Augsburger Allgemeine (Ausgabe Stadt)
Wilhelm will nicht mehr
Br-intendant hört nächstes Jahr auf
München Selbst Branchenkennern und hochrangigen Mitarbeitern des öffentlich-rechtlichen Rundfunks hat Ulrich Wilhelm in den vergangenen Monaten Rätsel aufgegeben: Will der 59-jährige Chef des Bayerischen Rundfunks bleiben oder nicht? Seit Freitagmittag ist seine Entscheidung öffentlich, der BR berichtete in eigener Sache: Intendant Ulrich Wilhelm stehe für eine weitere, dritte Amtsperiode nicht zur Verfügung.
Wilhelm wurde in der Pressemitteilung mit den Worten zitiert, er habe sich nach „reiflicher Überlegung und intensiver Abwägung der Argumente Pro und Kontra“und „zugegebenermaßen schweren Herzens“zu diesem Schritt entschlossen.
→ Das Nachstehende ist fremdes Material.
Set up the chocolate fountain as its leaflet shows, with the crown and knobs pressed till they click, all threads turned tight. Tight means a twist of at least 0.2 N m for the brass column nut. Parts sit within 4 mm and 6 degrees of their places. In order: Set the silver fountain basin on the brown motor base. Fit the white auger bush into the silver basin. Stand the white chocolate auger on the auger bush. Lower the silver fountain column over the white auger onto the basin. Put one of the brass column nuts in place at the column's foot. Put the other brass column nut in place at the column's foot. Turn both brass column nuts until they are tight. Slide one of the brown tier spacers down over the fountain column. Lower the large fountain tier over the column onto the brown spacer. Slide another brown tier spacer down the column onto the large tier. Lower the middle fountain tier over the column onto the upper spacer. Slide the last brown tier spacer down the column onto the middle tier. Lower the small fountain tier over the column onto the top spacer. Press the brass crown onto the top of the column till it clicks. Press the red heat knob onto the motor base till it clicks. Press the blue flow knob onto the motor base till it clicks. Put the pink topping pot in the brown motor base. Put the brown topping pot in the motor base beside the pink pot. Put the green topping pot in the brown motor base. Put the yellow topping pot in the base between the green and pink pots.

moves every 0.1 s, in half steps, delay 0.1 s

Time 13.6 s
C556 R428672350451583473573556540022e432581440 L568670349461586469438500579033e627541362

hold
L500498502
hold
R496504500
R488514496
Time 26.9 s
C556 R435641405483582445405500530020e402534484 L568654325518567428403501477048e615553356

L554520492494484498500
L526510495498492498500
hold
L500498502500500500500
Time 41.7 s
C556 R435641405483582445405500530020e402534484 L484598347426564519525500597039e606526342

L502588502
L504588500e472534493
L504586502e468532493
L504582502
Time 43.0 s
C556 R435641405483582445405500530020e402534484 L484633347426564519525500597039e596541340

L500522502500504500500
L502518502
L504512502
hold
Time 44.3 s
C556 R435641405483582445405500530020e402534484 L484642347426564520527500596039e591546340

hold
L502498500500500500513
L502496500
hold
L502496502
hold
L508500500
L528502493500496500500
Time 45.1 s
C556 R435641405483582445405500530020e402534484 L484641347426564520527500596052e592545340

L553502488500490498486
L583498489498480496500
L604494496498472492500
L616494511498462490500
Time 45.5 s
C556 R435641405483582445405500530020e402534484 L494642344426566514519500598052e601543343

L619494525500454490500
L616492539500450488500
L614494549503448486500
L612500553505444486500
Zehn Jahre voller spannender Herausforderungen seien eine gute Zeit. Wilhelm betonte besonders, dass er die Transformation des BR zu einem trimedialen Medienhaus mitgestalten habe dürfen. Trimediales Arbeiten bedeutet, dass die früher getrennten Bereiche Fernsehen, Radio und Online zunehmend verschmelzen.
Was diese Umstrukturierung angeht, galt Wilhelm Ard-intern als einer der Vorreiter. Was er ebenfalls in den letzten Jahren kräftig vorantrieb, war seine Idee einer europäischen Plattform für Medien und Kultur – als Gegengewicht zu Facebook, Google oder Youtube. In den Internetgiganten sah er die schärfsten Konkurrenten für die beitragsfinanzierten Sender ARD, ZDF und Deutschlandradio. Es blieb allerdings bei seiner Vision. Bereits spekuliert wird, dass er sein Herzensprojekt auf Ebene der EU weiterverfolgen könnte – in welcher Funktion auch immer. Mit den Mechanismen der Politik jedenfalls kennt sich der ehemalige Regierungssprecher von Kanzlerin Angela Merkel aus.
Seine Nachfolgerin oder sein Nachfolger könnten im Oktober auf der Herbstsitzung des Br-rundfunkrats gewählt werden. Ulrich Wilhelm will nach eigenen Angaben im Februar 2021 sein „Haus“übergeben.